En définitive, le sol constitue à bien des égards un « impensé du droit ». Le législateur, en s'abstenant de tirer les conséquences de la complexité structurelle et écosystémique du sol, est resté timide dans la protection de ce milieu essentiel à la vie, quand dans le même temps il a consacré avec vigueur le droit de propriété en lien avec les sols.

Si le sol en tant que valeur immobilière appartient indéniablement à son propriétaire, ses fonctions écosystémiques ont par nature des implications collectives. Le droit actuel ne permet pas de dissocier ces deux caractéristiques dans le cadre d'une approche cohérente permettant une meilleure prise en compte des sols. Le cadre normatif ne permet donc pas de faire face de façon satisfaisante aux menaces susceptibles d'altérer les fonctionnalités des sols.

II. Un nouveau chapitre consacré aux sols dans le code de l'environnement pour agir plus efficacement contre les facteurs altérant les fonctionnalités des sols

Afin de créer des outils permettant de mieux prendre en compte les menaces pesant sur les sols et garantir leur capacité à remplir des services écosystémiques essentiels aux activités humaines, la proposition de loi tend à créer au sein du code de l'environnement un chapitre dédié à la santé des sols, composé de deux sections, l'une intitulée « Les sols patrimoine commun de la Nation » et l'autre « Diagnostic de performance écologique des sols ».

Cette évolution juridique est proposée dans le but de combler les lacunes juridiques en matière d'approche multifonctionnelle des sols et d'ouvrir la « boîte noire » que sont les sols du point de vue de notre droit. La commission relève toutefois que la proposition ne formule pas de définition des sols qui permettrait de clarifier ce qui est précisément visé quand le droit fait référence au sol.

La proposition de loi repose sur une approche fonctionnelle des sols : ceux-ci doivent être protégés en raison des services écosystémiques limitativement énumérés qu'ils remplissent et dont dépendent de nombreuses activités humaines. Pour ce faire, l'article 2 propose l'instauration de plusieurs évolutions juridiques du droit du sol :

- il dispose en premier lieu que « la protection, la mise en valeur et la restauration des sols sont d'intérêt général » ;

- afin de justifier cette mention, il énumère en outre huit services écosystémiques rendus par les sols : production de biomasse alimentaire et non-alimentaire ; conservation de la biodiversité ; contrôle de l'érosion ; préservation de la quantité et de la qualité de l'eau ; régulation du climat ; contrôle des maladies et des ravageurs ; atténuation de la pollution ; valeur patrimoniale et culturelle du paysage ;

- il confie aux ministres chargés de l'environnement, de l'agriculture, de la forêt, de l'urbanisme, de la santé et de l'éducation le soin d'élaborer une stratégie nationale pour la protection et la résilience des sols ;

- il instaure, à compter du 1er janvier 2028, l'obligation de réaliser périodiquement un diagnostic de performance écologique des sols pour les immeubles à usage agricole et les bois et forêts, avec une prise en charge financière par l'État en deçà de 50 hectares ;

- il vise à assurer que ce diagnostic soit établi par un organisme impartial et assorti de recommandations, avant d'être transmis à un organisme public chargé de réaliser des études statistiques et d'assurer le suivi de cette nouvelle politique publique.

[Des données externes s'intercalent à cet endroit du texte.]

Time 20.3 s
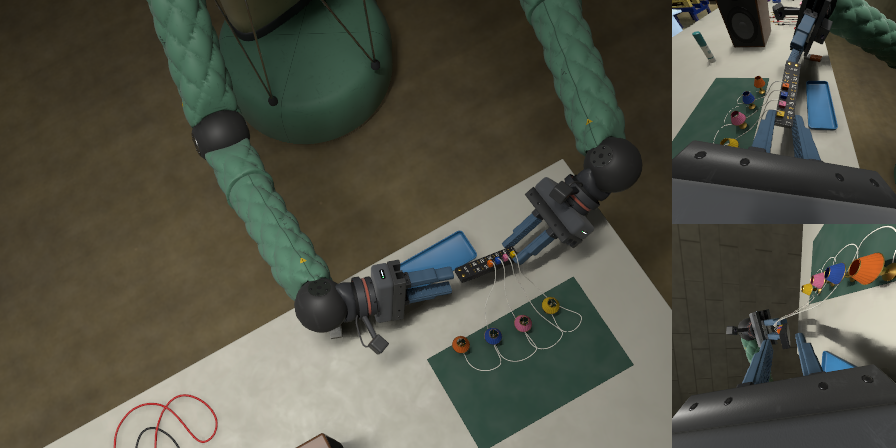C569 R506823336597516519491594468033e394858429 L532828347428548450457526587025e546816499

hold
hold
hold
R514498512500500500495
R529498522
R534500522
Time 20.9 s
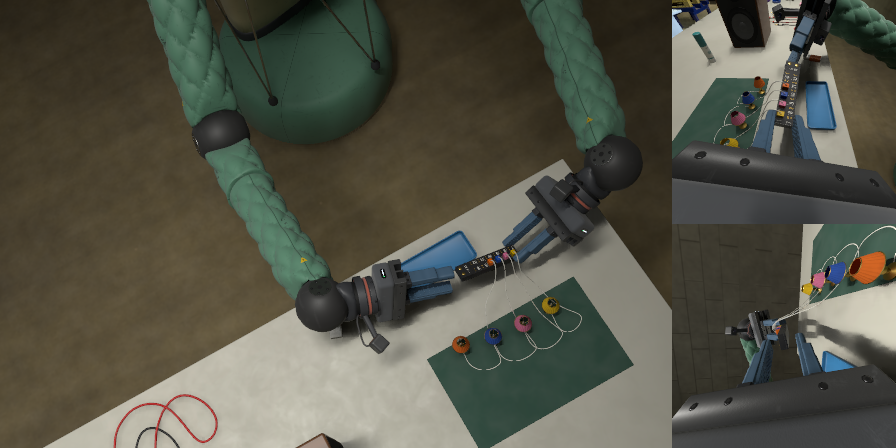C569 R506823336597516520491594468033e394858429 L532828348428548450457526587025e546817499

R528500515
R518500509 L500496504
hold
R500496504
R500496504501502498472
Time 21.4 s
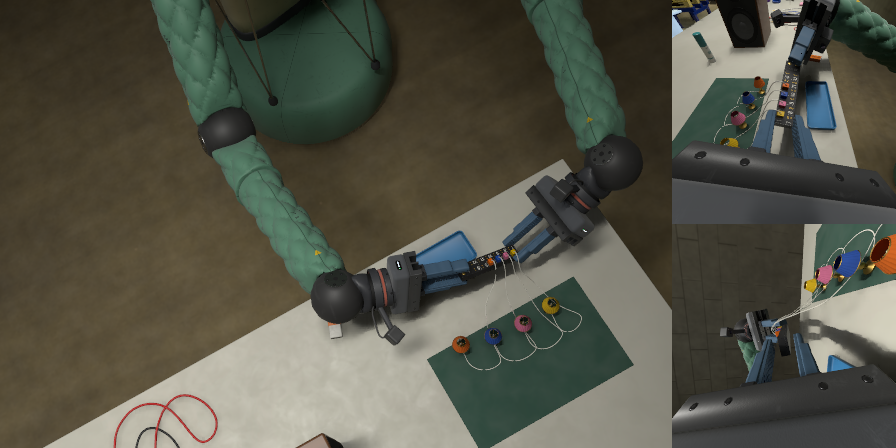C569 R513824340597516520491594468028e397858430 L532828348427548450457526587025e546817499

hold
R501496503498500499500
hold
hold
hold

III. La position de la commission : des évolutions prématurées, sources de complexité, de normes nouvelles et d'incompatibilité potentielle avec le droit de l'Union européenne en cours d'élaboration

La commission salue l'intérêt de l'approche fonctionnelle du texte, reposant sur la promotion des services écosystémiques rendus par les sols, qui constitue selon elle un angle de protection pertinent, de nature à améliorer la prise en compte des sols en tant que milieu. Elle approuve la démarche tendant à garantir la multifonctionnalité des sols, en ce qu'ils satisfont à de nombreux besoins sociétaux, économiques et environnementaux non pris en compte par le droit.

Sans nier le bien-fondé de ces propositions, la commission en relève cependant le caractère prématuré, dans la mesure où le droit européen, à travers un calendrier et un cap communs à l'ensemble des États membres, constitue l'échelon pertinent pour éviter des distorsions de concurrence pouvant pénaliser les gestionnaires et exploitants des sols.

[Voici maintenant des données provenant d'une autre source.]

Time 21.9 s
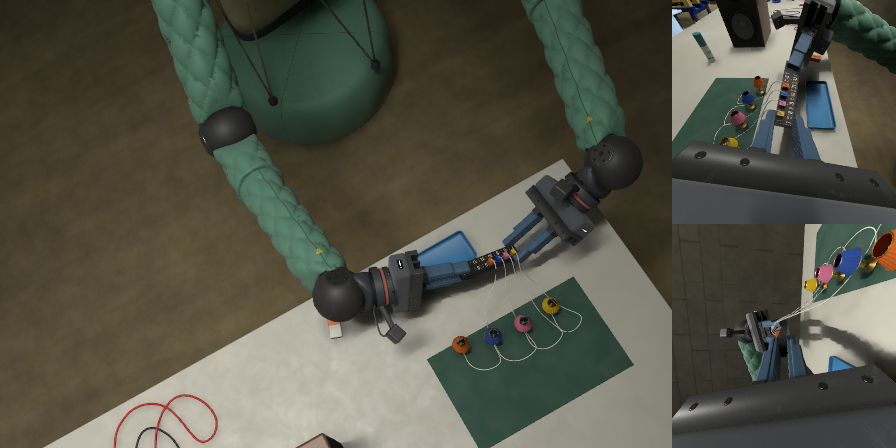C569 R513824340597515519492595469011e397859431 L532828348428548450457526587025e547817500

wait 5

La commission est donc circonspecte à l'idée d'anticiper une réforme juridique des sols qu'il faudra nécessairement ajuster au moment de la mise en conformité du droit interne avec les évolutions législatives européennes.

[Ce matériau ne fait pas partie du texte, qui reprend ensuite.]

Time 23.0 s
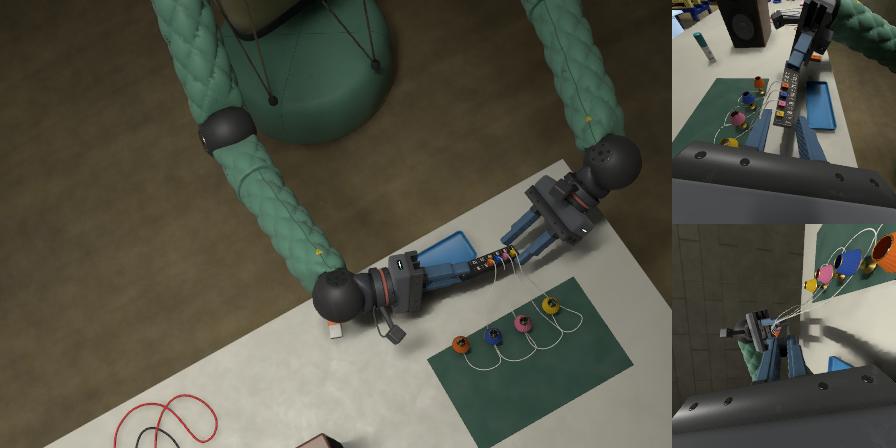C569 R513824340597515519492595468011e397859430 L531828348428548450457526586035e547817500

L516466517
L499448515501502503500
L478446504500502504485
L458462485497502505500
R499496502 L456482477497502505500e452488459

Même si plusieurs éléments de la directive européenne sont toujours en discussion, comme les délais et la fréquence de surveillance, le mode d'échantillonnage de la surveillance, le maintien ou non du certificat de santé des sols, ce cadre juridique transeuropéen paraît, pour la commission, le mieux à même de garantir une plus grande reconnaissance sociale et marchande de la gestion durable des sols, avec des objectifs et des référentiels harmonisés pour la surveillance et la santé des sols, sans créer d'obligations nouvelles auxquelles seuls les acteurs économiques nationaux seraient soumis.

Focus sur la proposition de directive
sur la surveillance et la résilience des sols

Elle vise, selon le Commissaire européen à l'environnement, aux océans et à la pêche Virginijus Sinkevièius, à « donner une définition légale des sols en bonne santé et nous permettre de collecter des données sur l'état des sols, de normaliser une gestion durable des sols et, surtout, nous aider à assainir les sols pollués ».

La proposition de directive s'articule autour de 3 instruments principaux :

- la mise en place d'un système harmonisé de surveillance de la santé des sols au sein de l'Union s'appuyant sur des données partagées ;

La proposition de directive prévoit un cadre commun de surveillance de sols et d'évaluation de l'état des sols dans l'ensemble de l'Union, fondé sur des « districts » de gestion des sols, qui seraient établis par les États membres et qui constitueraient l'unité de gouvernance de base pour la gestion des sols.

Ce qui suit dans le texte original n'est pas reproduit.